Defining literals for both ordered and unordered collections can have
its advantages in certain cases. Let us say I write the expression
{A.3.4} (where A is the subtraction operator), this represents both the
expressions {A,3,4} and {A,4,3}. The result of the expression {A.3.4}
would then be a set of all possible results obtained by permuting the
arguments, or a set {,-1,1} in this case. There are certain functions
(string pattern matching comes to mind) where this is useful for
defining a range of inputs rather than explicitly typing them all out.

>This is basically what LISP does.  Everything is done with lists,
>including
>function applications.

This is true to a point. LISP does allow you to create lists like '(a b
c) but it does not treat what I call a FUNCTION SET as a list i.e. you
cannot cannot write something like (nth (+ 2 3 4) 1) to extract one of
the arguments to the expression. Being able to do this would eliminate
the need for many math functions that are necessary in other languages.
I will come back to this point later. LISP also does not allow you to
collect functions or arguments in the manner that I was proposing using
the apostrophe and caret, this feature reduces expressions and reduces
the amount of bracketing that one has to do. I tried this out on my CRC
math tables book with large lists of equations to experiment with
notational choices and found this to work far better than other choices.

>Just a question - why do you allow two different ways of writing
>strings,
>yet not two different ways of writing expressions?

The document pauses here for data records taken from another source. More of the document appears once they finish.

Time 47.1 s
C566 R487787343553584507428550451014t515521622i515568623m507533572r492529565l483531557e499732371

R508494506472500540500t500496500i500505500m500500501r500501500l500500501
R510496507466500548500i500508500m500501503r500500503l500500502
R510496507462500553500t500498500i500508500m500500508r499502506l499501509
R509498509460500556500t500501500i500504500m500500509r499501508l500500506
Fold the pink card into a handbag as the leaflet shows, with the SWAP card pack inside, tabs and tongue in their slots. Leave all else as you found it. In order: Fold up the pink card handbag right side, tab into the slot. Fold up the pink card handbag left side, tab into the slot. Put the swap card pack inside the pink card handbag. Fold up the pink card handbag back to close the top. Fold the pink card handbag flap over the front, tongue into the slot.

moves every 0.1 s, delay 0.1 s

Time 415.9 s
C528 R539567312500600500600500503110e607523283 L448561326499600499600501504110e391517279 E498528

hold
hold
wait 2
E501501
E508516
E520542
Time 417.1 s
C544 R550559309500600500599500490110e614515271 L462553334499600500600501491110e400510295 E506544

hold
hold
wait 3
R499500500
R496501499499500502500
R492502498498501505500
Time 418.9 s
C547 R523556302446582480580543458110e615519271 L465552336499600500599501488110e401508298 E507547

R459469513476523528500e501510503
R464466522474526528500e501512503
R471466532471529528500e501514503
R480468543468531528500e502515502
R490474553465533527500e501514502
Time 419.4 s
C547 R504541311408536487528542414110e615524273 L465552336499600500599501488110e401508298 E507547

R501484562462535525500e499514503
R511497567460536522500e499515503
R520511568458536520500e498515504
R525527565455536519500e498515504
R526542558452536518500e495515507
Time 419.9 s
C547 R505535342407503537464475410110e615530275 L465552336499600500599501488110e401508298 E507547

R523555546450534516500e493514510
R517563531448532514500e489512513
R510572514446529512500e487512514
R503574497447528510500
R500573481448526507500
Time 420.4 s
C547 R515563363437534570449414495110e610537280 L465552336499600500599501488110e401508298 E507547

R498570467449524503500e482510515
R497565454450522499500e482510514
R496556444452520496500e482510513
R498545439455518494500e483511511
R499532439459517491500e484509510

I assume you mean why do I allow both (boat) and (,b,o,a,t)? In a holor
set like {,1,2,3} we have to write it this way because we have to insure
that we are not confusing it with {123} which would simply be the
integer 123 rather than the separate integers 1, 2 and 3. In a string
set it is fairly safe and convenient to make the assumption that
whatever is in the set is an ordered set. We want to do this so that we
do not have to double our typing by putting in all those commas. We do
have to add some extra punctuation if we have any unordered elements
however. For instance, if we write (,book.k.e,eper) we have to add the
two commas to indicate that the two parts of the string on either side
of the "ke" are ordered while only "ke" is unordered. We can use the
convention that the ordering remains the same until changed by a new
ordering. Doing this we can eliminate one more period and write
(,book.ke,eper), which would be equivalent to both the string
"bookkeeper" and "bookekeper". These types of conveniences only work for
strings and would be very ambiguous for numbers, that is why I made the
special case for strings.

>I thought that was a set?  Does that mean I can assign a complex number
>to
>a set of numbers?

This refers to a complex number being denoted as {,a,b}. Yes, a complex
number is simply a specific type of Holor set (or matrix). Any holor can
be part of another holor. You could write {{,a,b}{,c,d}} if you wanted
to. The addition, subtraction, division and multiplication operators all
become polymorphic and perform matrix-matrix, matrix-vector,
matrix-scalar, vector-scalar and scalar-scalar forms of the operation.
The arithmetic operators determine the kind and order of the input holor
and perform the holor algebra necessary with no need for separate
functions to do all of these tasks.

>I can't think of an functional language equivalent to this but there
>might
>be.  Where might you use this?

This refers to what I called the "collection of functions". This
situation admittedly does not occur as often as nesting or the other two
but does pop up now and then in certain situations, but I can't think of
a simple example that would be likely to crop up in the normal run of
things. Consider it a rounding out of the possible combinations of
function and argument collection.

>APL did too, but it hasn't been copied very often.  It's generally
>considered to be not very readable.

Not being familiar with APL I can't really comment on that but I can say
something about readability. I think readability is largely dependant on
what language the user is most experienced at using. I have used
AutoLISP extensively in my CAD programming and I find languages like
PERL or Visual Basic very cluttered looking. I can glance at a LISP
program and see the structure just by the grouping of the parentheses. I
have seen other people complain about being lost in parentheses but I
find them enormously comforting in that they clearly delineate what a
function is operating upon. I had this same feeling using Mathematica. I
guess it's a matter of taste. Readability also depends on the function
set available in the language, if the language has a large function set
of well chosen functions then one can write very concise code, if the
language has a small function set the user is forced to write all kinds
of nonsense that he shouldn't have to bother with. I feel a good
consistent syntax coupled with a good function set is the key to
readability.

>As you've probably read, we're looking at some sort of
>syntax-independent
>language.  Hence you could write your own syntax like this and be
>largely
>independent of those who don't make the same syntax tradeoffs as you.
>There's a fair amount of work to be done in this area though.  I imagine
>you'll be interested in designing special syntactic support for the
>underlying mathematical functions to support what you've detailed in
>this
>message.

If you can write a syntax-independant language that the user can modify
to his own personal syntax, that would definitely be the solution of
syntax disputes. I can't think of anything better than allowing each
user to write in the format that is most comfortable for them.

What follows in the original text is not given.